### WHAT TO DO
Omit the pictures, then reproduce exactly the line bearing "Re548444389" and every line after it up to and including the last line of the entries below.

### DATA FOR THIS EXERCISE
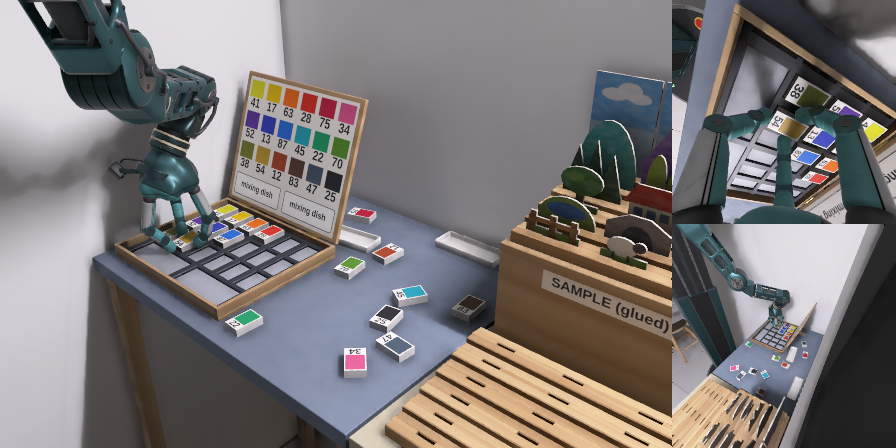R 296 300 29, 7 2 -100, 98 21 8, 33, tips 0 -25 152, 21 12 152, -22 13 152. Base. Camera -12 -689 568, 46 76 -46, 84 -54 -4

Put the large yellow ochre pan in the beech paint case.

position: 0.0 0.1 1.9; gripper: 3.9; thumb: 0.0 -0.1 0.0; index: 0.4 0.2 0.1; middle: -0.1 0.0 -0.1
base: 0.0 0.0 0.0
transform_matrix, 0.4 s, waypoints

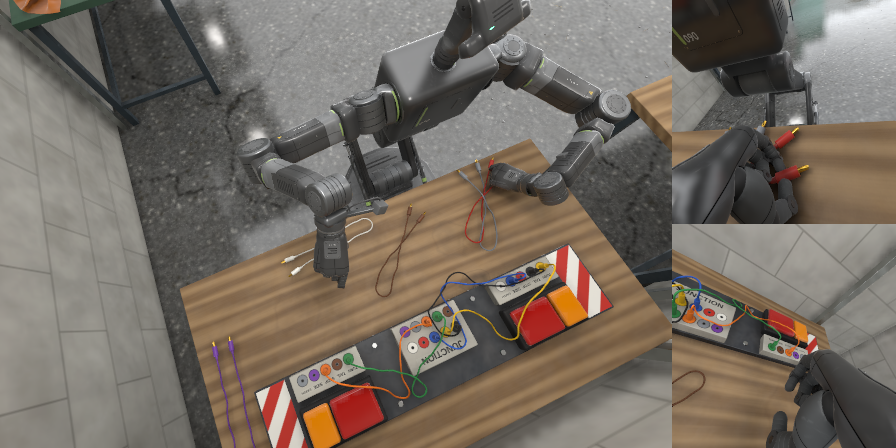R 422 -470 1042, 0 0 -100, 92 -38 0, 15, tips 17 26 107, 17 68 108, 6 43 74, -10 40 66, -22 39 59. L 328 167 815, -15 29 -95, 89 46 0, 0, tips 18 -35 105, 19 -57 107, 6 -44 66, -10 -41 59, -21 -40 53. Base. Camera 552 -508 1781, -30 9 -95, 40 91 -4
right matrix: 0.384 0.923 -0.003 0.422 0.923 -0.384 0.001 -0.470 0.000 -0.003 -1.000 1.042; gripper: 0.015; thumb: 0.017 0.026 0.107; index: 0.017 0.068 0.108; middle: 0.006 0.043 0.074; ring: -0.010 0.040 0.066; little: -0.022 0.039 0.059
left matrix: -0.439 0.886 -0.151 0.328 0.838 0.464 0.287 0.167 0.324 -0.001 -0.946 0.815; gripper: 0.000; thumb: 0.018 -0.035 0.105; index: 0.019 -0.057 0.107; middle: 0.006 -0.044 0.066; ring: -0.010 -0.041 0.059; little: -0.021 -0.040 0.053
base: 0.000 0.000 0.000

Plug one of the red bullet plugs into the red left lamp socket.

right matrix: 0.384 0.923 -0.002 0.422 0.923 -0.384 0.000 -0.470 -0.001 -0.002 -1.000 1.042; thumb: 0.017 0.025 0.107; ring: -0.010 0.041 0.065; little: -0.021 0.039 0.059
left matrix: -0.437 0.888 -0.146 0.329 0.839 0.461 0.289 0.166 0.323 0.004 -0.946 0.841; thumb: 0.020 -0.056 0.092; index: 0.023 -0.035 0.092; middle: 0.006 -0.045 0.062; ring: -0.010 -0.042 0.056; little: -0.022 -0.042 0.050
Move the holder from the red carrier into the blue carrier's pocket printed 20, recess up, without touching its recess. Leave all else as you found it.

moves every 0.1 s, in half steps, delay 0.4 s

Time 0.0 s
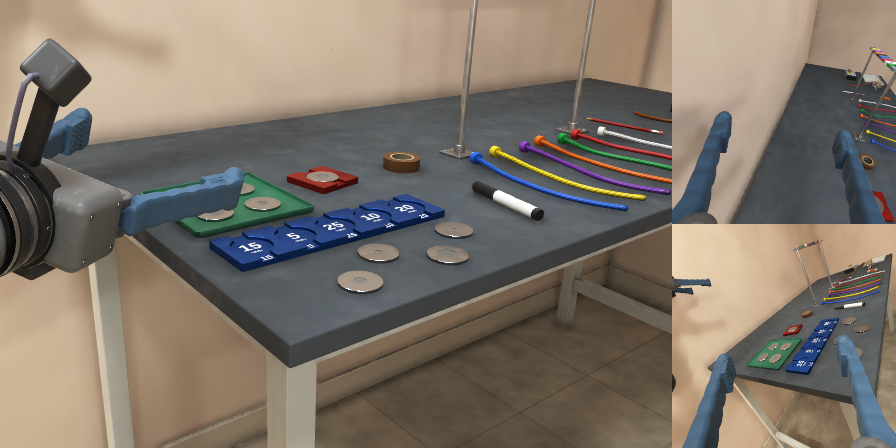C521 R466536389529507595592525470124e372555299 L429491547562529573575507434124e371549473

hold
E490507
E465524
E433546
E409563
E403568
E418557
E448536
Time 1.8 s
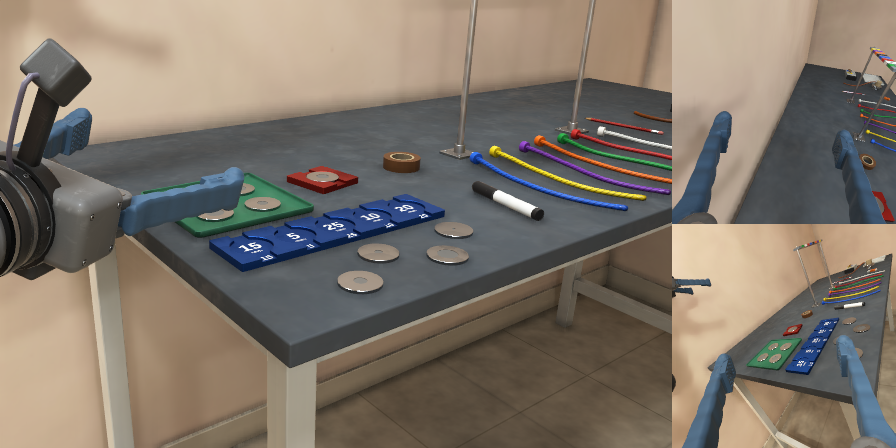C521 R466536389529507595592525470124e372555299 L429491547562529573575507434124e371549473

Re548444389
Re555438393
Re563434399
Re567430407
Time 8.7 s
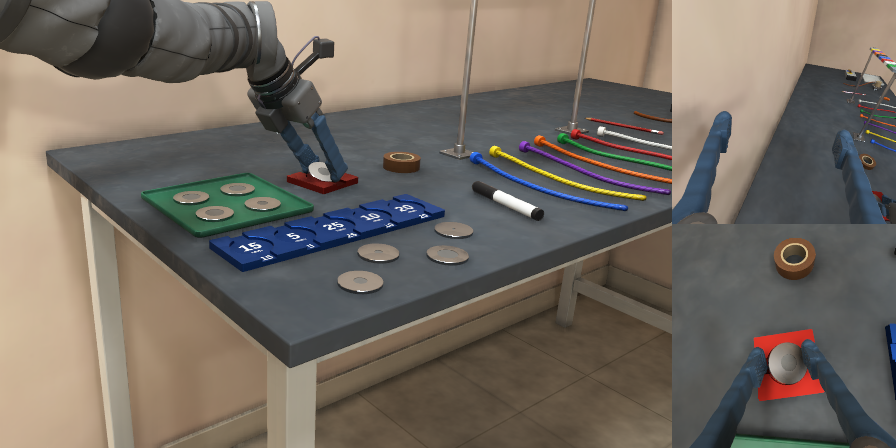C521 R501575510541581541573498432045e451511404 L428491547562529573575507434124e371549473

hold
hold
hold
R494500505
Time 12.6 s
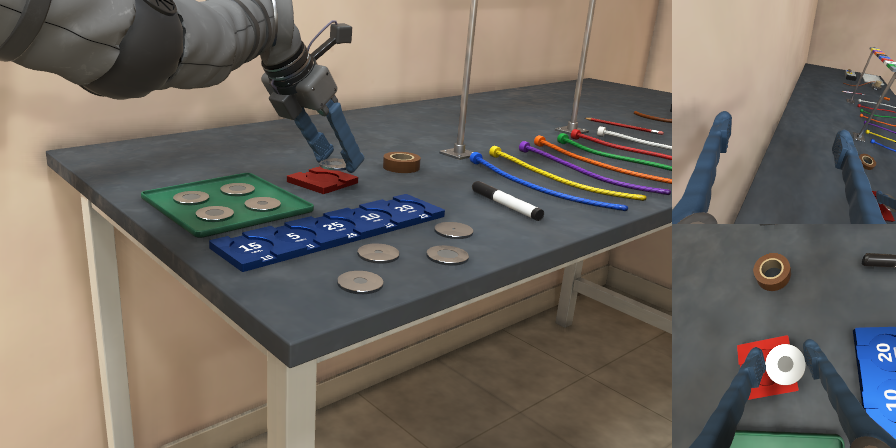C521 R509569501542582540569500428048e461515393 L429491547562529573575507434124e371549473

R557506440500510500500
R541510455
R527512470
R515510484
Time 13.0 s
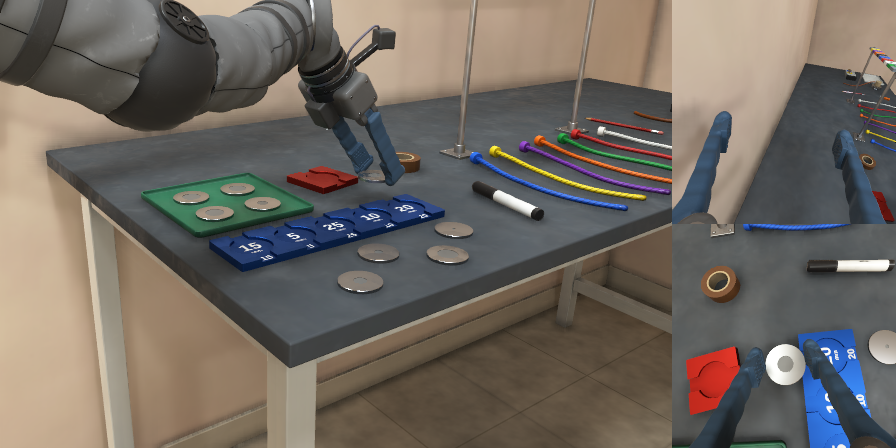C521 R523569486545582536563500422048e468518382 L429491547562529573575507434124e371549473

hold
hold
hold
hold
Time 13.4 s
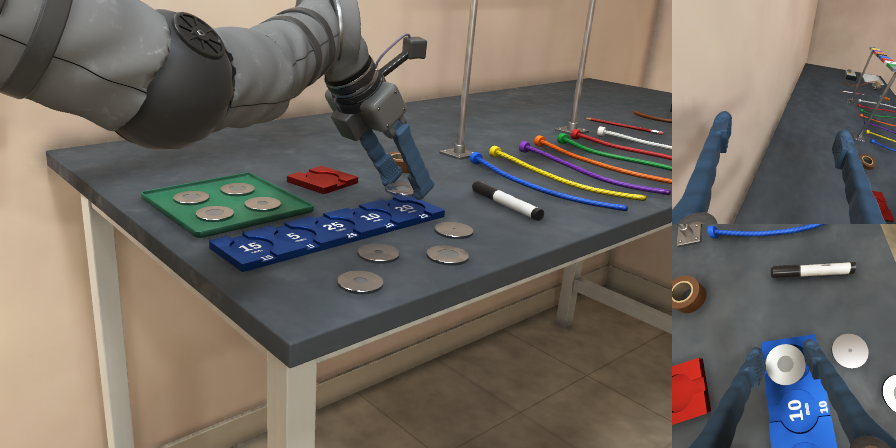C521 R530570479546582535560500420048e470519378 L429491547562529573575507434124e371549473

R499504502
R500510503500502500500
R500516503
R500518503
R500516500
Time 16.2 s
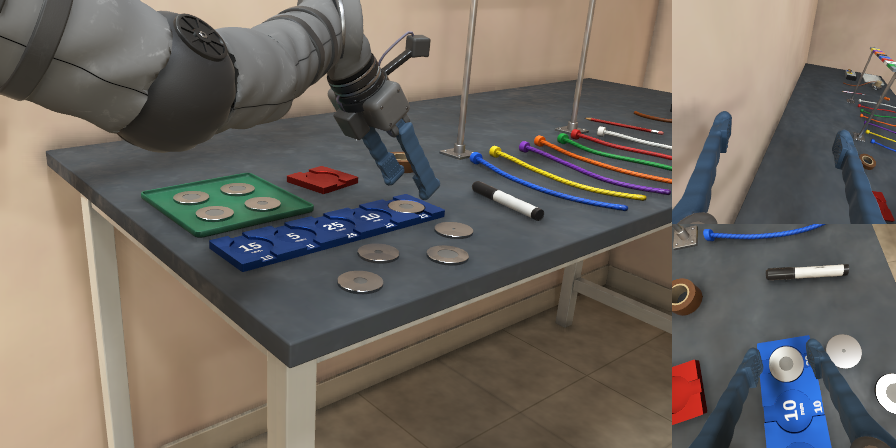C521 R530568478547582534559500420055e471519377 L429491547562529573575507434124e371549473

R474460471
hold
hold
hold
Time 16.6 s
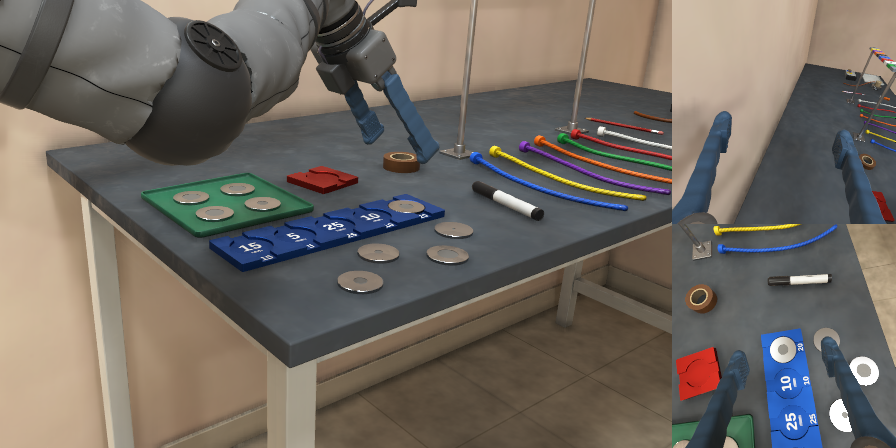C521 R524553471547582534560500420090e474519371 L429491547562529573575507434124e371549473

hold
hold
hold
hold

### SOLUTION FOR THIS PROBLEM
Re548444389
Re555438393
Re563434399
Re567430407
Time 8.7 s
C521 R501575510541581541573498432045e451511404 L428491547562529573575507434124e371549473

hold
hold
hold
R494500505
Time 12.6 s
C521 R509569501542582540569500428048e461515393 L429491547562529573575507434124e371549473

R557506440500510500500
R541510455
R527512470
R515510484
Time 13.0 s
C521 R523569486545582536563500422048e468518382 L429491547562529573575507434124e371549473

hold
hold
hold
hold
Time 13.4 s
C521 R530570479546582535560500420048e470519378 L429491547562529573575507434124e371549473

R499504502
R500510503500502500500
R500516503
R500518503
R500516500
Time 16.2 s
C521 R530568478547582534559500420055e471519377 L429491547562529573575507434124e371549473

R474460471
hold
hold
hold
Time 16.6 s
C521 R524553471547582534560500420090e474519371 L429491547562529573575507434124e371549473

hold
hold
hold
hold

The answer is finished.